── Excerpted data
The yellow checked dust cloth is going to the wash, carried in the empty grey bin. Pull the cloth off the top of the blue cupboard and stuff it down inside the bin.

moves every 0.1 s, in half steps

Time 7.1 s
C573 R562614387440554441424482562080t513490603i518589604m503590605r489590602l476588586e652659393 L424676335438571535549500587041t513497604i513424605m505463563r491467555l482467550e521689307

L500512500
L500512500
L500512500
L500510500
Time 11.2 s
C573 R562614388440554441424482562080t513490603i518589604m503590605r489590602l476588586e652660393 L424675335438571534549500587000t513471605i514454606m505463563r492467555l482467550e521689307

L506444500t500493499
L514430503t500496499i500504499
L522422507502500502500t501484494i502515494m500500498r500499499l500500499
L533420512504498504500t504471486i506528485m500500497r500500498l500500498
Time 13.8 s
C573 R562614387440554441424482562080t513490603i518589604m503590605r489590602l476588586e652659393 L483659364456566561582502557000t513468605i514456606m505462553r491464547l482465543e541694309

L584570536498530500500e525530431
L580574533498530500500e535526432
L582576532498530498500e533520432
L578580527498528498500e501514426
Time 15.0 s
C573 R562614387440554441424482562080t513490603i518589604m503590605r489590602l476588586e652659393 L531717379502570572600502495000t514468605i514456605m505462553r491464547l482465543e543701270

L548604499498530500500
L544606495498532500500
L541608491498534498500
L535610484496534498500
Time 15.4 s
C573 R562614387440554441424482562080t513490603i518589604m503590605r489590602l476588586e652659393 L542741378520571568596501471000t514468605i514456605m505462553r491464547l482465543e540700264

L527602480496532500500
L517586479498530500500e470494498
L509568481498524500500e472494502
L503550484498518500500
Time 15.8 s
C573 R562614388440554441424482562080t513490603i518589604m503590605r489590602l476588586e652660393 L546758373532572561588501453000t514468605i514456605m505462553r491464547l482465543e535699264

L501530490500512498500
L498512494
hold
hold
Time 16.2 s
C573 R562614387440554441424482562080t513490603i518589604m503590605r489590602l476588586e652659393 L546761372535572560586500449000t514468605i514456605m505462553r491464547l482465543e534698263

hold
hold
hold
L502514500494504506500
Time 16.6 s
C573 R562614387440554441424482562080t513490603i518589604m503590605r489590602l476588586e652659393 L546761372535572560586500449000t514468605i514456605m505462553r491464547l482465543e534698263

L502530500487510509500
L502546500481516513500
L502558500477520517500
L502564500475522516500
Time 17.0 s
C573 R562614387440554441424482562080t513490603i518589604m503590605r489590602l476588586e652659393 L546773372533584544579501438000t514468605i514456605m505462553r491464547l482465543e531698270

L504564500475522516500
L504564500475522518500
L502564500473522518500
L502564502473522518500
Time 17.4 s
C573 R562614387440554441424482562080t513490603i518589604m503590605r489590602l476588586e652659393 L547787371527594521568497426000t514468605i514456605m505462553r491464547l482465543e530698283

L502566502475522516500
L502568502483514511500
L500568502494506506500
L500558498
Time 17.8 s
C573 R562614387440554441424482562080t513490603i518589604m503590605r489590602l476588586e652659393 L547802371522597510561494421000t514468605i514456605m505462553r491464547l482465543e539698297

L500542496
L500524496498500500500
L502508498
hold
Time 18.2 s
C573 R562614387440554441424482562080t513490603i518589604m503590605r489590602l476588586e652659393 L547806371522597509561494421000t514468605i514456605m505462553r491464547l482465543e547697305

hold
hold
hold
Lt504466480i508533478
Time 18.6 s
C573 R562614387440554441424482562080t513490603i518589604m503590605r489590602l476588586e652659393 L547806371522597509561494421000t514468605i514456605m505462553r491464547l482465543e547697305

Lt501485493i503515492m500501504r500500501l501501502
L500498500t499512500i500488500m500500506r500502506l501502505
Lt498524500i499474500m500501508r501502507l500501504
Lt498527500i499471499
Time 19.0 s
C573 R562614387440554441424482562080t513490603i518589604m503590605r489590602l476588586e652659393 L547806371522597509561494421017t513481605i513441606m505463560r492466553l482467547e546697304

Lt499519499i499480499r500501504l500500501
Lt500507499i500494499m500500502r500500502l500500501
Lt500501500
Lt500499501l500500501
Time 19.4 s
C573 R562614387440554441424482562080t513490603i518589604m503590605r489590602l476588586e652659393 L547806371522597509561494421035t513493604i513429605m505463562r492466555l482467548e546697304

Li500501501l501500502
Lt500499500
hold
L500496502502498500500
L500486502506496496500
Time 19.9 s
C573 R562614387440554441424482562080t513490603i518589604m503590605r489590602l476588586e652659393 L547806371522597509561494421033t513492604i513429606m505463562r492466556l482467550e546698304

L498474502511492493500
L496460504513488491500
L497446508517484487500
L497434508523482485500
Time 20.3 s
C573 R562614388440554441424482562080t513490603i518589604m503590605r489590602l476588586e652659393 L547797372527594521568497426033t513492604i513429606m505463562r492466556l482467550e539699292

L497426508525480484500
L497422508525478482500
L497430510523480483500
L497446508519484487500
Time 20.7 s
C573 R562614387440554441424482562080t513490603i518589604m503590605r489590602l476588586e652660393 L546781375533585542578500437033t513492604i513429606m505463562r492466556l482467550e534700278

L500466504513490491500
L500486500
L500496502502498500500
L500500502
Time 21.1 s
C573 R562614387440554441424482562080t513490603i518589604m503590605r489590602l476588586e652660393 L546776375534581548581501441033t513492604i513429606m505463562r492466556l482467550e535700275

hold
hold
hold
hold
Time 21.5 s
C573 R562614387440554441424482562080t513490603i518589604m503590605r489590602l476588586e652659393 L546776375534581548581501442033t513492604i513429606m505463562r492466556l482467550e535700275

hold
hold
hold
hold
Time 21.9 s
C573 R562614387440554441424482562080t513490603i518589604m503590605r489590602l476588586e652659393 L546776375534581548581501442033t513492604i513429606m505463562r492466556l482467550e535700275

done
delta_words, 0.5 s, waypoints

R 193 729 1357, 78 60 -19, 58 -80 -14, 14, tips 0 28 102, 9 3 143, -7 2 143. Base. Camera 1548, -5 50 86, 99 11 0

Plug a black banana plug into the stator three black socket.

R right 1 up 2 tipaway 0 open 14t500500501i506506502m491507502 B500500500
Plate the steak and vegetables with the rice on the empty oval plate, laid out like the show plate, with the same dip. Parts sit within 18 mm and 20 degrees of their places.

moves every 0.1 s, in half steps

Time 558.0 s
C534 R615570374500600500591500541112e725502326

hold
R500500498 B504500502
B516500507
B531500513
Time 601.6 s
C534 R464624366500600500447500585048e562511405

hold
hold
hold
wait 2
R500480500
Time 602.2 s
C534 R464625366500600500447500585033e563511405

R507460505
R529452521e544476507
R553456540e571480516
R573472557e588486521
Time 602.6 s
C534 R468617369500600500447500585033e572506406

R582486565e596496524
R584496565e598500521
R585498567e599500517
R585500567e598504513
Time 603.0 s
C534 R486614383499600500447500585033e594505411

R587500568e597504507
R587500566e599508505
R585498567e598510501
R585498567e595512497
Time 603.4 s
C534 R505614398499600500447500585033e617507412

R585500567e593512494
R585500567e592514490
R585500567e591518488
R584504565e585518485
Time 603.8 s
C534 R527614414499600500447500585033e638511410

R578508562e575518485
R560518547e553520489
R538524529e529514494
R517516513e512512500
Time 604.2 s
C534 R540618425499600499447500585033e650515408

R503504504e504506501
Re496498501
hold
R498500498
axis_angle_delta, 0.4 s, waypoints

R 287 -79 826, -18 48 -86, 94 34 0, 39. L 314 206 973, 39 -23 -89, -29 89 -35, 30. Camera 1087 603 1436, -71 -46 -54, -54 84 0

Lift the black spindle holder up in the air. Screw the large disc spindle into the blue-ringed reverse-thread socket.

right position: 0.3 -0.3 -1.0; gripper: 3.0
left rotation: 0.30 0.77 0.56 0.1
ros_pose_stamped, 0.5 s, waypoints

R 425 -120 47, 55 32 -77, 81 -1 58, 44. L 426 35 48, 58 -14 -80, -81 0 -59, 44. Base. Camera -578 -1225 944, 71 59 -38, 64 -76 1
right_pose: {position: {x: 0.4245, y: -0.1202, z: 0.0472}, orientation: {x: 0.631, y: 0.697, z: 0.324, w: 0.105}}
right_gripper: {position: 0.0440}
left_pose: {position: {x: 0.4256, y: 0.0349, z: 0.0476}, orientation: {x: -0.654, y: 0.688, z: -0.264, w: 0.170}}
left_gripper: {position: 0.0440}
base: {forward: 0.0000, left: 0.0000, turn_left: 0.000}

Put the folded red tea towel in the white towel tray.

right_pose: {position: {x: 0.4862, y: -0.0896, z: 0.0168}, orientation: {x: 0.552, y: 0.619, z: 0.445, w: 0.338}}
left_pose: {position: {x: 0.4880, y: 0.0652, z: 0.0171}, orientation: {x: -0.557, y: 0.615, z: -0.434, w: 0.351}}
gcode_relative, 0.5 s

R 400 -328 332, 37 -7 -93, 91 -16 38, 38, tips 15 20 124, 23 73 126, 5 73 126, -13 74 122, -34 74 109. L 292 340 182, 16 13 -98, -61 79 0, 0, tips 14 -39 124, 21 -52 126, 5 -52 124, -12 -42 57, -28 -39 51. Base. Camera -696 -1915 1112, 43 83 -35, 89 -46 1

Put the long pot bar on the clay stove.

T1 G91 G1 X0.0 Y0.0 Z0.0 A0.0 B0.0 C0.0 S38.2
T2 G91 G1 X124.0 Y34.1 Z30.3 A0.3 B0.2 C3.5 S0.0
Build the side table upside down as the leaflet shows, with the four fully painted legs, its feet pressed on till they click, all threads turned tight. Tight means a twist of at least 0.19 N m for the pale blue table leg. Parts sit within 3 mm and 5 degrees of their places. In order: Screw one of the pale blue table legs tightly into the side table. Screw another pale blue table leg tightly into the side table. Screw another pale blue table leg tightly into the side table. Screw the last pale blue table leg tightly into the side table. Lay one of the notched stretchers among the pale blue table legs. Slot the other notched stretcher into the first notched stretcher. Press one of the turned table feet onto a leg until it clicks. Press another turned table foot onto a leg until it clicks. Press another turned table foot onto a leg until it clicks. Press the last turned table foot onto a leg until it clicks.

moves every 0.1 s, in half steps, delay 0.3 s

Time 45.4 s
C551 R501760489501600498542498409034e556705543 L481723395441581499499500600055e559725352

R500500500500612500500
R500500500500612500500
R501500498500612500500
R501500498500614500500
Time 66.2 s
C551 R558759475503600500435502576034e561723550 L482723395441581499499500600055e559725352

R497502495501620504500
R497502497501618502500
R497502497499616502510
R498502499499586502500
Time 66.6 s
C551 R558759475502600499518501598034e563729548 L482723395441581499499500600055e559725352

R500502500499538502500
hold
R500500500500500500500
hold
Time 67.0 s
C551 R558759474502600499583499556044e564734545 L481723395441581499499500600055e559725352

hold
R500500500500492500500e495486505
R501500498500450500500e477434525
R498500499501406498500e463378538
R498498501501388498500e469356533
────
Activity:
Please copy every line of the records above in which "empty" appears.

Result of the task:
The yellow checked dust cloth is going to the wash, carried in the empty grey bin. Pull the cloth off the top of the blue cupboard and stuff it down inside the bin.
Plate the steak and vegetables with the rice on the empty oval plate, laid out like the show plate, with the same dip. Parts sit within 18 mm and 20 degrees of their places.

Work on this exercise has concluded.